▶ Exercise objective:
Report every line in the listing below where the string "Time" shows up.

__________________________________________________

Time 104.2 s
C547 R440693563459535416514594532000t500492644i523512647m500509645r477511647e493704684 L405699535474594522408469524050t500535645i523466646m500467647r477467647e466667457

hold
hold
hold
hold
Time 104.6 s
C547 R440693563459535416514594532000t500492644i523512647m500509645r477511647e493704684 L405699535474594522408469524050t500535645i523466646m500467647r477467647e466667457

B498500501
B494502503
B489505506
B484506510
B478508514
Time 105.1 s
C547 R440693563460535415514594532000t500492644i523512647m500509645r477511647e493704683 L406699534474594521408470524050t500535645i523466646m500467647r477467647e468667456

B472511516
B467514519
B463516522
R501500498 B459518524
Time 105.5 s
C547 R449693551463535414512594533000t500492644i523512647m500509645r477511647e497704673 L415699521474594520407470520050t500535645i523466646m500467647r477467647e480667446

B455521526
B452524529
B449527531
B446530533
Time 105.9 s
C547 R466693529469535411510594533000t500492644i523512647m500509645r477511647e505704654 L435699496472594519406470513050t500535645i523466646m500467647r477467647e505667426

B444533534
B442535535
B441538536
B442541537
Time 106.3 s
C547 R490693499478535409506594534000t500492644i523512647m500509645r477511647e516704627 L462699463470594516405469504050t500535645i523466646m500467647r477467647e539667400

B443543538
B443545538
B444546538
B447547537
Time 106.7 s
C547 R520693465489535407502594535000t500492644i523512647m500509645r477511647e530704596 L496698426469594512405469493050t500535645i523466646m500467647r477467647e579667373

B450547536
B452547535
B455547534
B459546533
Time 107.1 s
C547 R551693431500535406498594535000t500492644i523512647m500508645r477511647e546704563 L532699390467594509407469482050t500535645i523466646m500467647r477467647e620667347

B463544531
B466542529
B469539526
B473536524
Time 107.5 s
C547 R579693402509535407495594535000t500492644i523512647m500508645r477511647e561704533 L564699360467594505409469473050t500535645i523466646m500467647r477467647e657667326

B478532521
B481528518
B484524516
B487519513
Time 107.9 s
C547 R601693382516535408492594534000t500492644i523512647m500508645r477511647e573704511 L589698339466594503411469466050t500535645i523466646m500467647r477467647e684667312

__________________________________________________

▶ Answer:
Time 104.2 s
Time 104.6 s
Time 105.1 s
Time 105.5 s
Time 105.9 s
Time 106.3 s
Time 106.7 s
Time 107.1 s
Time 107.5 s
Time 107.9 s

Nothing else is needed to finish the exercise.